Никита прошел в двустворчатые двери и оказался в крохотной спаленке с бревенчатыми неоштукатуренными стенами. Здесь, на деревянной кровати, лежал под почерневшими образами дед Елизар. Седая борода, белоснежное исподнее и подушка делали испещренную глубокими трещинами морщин кожу на лице почти черной. Рот приоткрыт, словно жажда мучит, но взор ясный. Руки вытянуты поверх одеяла.
– Пришел Никитка! – Дед не глядел на двери, но словно видел его. – Оставьте нас!
Поп местной старообрядческой церкви и старшая дочь Елизара, Авдотья, словно тени, несомые легким дуновением ветерка, вышли прочь.
– Поди сюда, Никитка, – слабеющим голосом велел старик.
Никита подошел ближе.
– Уезжаешь? – с затаенной тоской спросил дед и выжидающе уставился на внука.
– Уезжаю, – кивнул Никита. – Благословите…
– Благословлю, – успокоил он его. – Не торопись. Поди ближе. – Дед поднял сухонькую руку и сделал знак.
Никита подошел к кровати вплотную.
– Скоро на землю родную ступишь, – с придыханием сказал дед Елизар. – Поклонишься за меня истокам нашим.
– Поклонюсь, деда, – заверил Никита.
– А мне, видать, не суждено. – В глазах старика появилась такая тоска, что у Никиты защемило сердце. Он отвел взгляд в сторону. – Но не только поклониться ты должен… Еще одно дело сделать нужно. – Старик заговорил тише и быстрее, словно боясь, что не успеет досказать, торопливо хватая воздух, будто он вдруг начал нагреваться и обжигать ему язык и губы. – И не должен ты успокоиться, пока не выполнишь обязанность эту…
Старик вдруг, словно поперхнувшись, замолчал, глядя в потолок.
– Какое дело, деда? – Никита слегка наклонился, потому как показалось ему, что продолжает говорить старик едва слышно.
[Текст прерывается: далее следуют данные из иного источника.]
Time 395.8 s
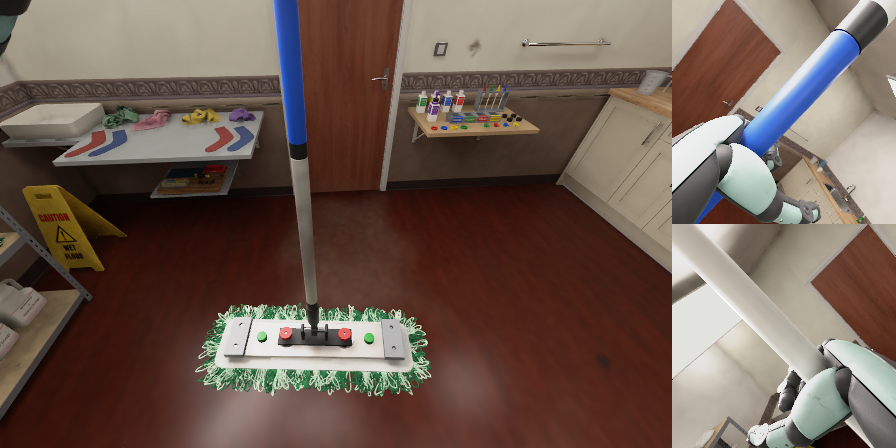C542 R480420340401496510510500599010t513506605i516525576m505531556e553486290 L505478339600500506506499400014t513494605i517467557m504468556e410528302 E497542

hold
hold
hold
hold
– Эта история случилась еще в семнадцатом. Красные царя скинули… Наш скит на отшибе был, но и туда докатилась смута. Знаешь ты все, – протянул он. – Брат на брата, сын на отца… Пришли как-то белые, хлеб, запасы какие забрали, скотину угнали. У отца мово конь справный был, Алтыном звали. Увели… – Старик выдержал паузу, словно сам был свидетелем тех событий, и продолжил уже громче: – А летом вернулся Алтын. Да не один, а в телегу запряженный. На телеге служивый. Беляк… И мешок с добром разным. При нем опись. Оклады, червонцы золотые царские, украшения… Много рублев бумажных и ассигнаций. Они тогда не в цене были. – Старик со свистом перевел дыхание. – Беляк, что приехал, раненым оказался и плох совсем. В беспамятстве не помнил, сколько в пути был. Говорит, разгромили банду, которая много лет на сибирском тракте и в окрестных городах орудовала. Описали ценности, а как к станции ехать, на красный дозор нарвались. К тому времени смута до Томска докатилась… Всех перебили, а подвода одна, в которую коняка наш, Алтын, запряжен был, отбилась и дорогу домой нашла. Так и возвратилася… Солдатик тот помер, а ценности, что с ним были, прадед твой в тайге схоронил. Место отметил и обещал вернуть царю-батюшке, когда в России спокойно все станет. Не суждено было. Самим пришлось бежать. Карту он нарисовал, а потом жена евонная Палагея, мать моя и прабабка тебе, на рушнике ее вышила. Только там часть пути до клада. Вторая… – Старик согнул в локте руку и уронил ладонь рядом с головой на подушку: – Тута…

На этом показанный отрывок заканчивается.